Search resumes for missing plane of Cardiff striker Sala
Emiliano Sala is feared dead after two days of fruitless searches |
The light aircraft carrying the Argentine striker, who signed for Cardiff City at the weekend, disappeared from radar around 20 kilometres (12 miles) north of Guernsey on Monday night.
"We are commencing a coastal search," Guernsey police said on Twitter, noting a search plane was being deployed.
Multiple aircraft, including from Britain and France, and lifeboats were used on Tuesday and Wednesday.
"The water is very cold at the moment, the sea conditions are very rough out there, the wind is very strong," John Fitzgerald, chief officer of Channel Island Air Search, told AFP on Wednesday.
"I think even the most hardened person out there -- they'd have to be really tough to survive those conditions for the length of time that they'd been there."
Sala, who signed on Saturday from French club Nantes for a reported fee of 17 million euros ($19.3 million), was flying to Cardiff in a single-engine Piper PA-46 Malibu aircraft.
Britain's Air Accidents Investigation Branch (AAIB), which is probing the disappearance, said the plane was registered in the United States.
It has emerged the Argentine footballer expressed concerns about the jet on the flight, according to an audio message sent to friends and relatives.

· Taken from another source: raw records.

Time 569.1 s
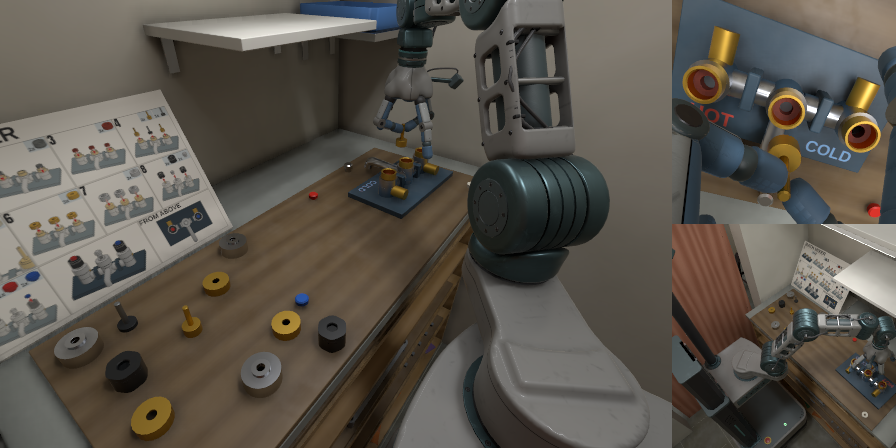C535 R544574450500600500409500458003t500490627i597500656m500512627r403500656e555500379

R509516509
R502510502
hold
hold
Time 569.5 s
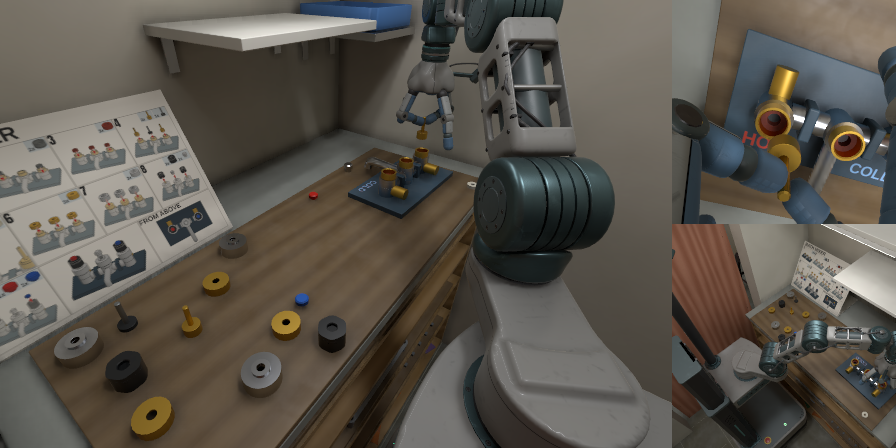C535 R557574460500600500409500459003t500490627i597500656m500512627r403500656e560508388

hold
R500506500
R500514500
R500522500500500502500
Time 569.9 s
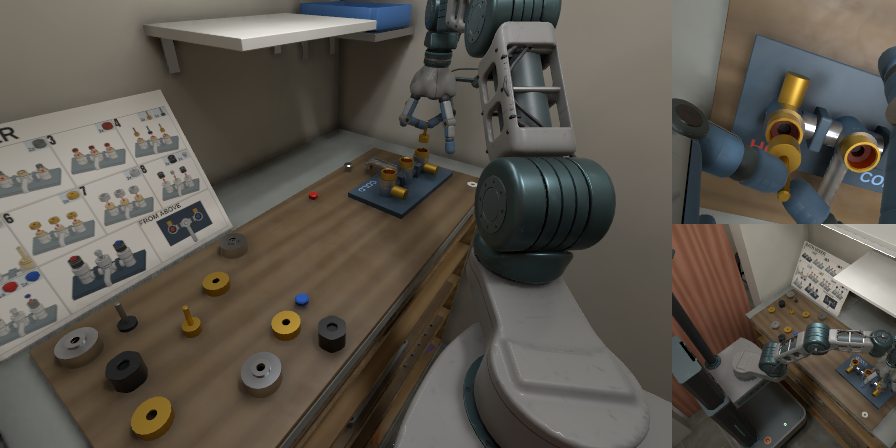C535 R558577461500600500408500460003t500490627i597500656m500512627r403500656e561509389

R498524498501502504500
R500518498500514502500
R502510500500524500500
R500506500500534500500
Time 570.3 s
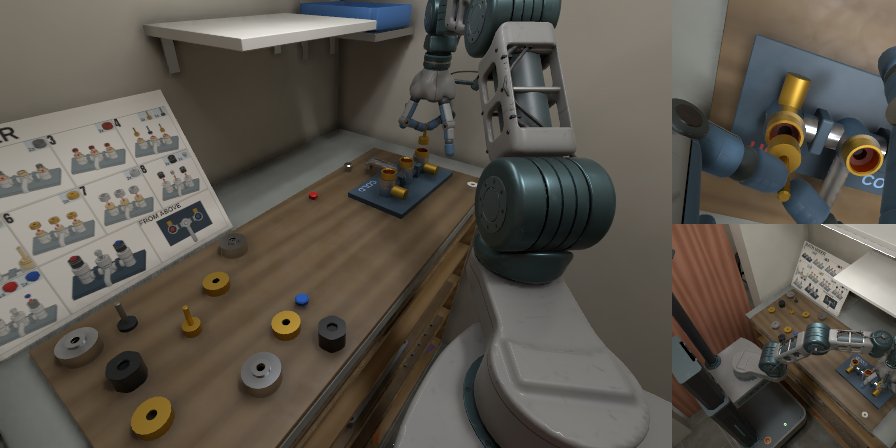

"I'm on a plane that looks like it's going to fall apart," the 28-year-old said in a rambling WhatsApp audio message from on board.
- 'Floating objects' -
Two days of searches covering a swathe of the Channel around Guernsey -- which sits off the north coast of France -- led to sightings of "a number of floating objects in the water", police have previously said.
The Guernsey coastguard on Wednesday named the pilot, the only other person in the plane, as David Ibbotson.
British media said he was a 60-year-old married father of three and lived in Scunthorpe in northern England.
Nantes fans held a vigil in the French city in support of Sala on Tuesday |
"I can say to you categorically that the plane had nothing to do with Cardiff City," he responded Wednesday.
Dalman said the club had offered to pay for his flight but Sala had "made his own arrangements".
"I can't tell you who arranged the flight because I don't know."
In Sala's Argentine hometown of Progreso, his father Horacio told the press on Tuesday that as "the hours go by and I don't know anything, it makes me fear the worst".
The striker, who had been at Nantes since 2015 and had scored 13 goals in all competitions this season, had signed a three-and-a-half-year contract with relegation-threatened Cardiff subject to receiving international clearance.
The club called off Tuesday's training session, and stunned supporters laid flowers and scarves outside the club's stadium.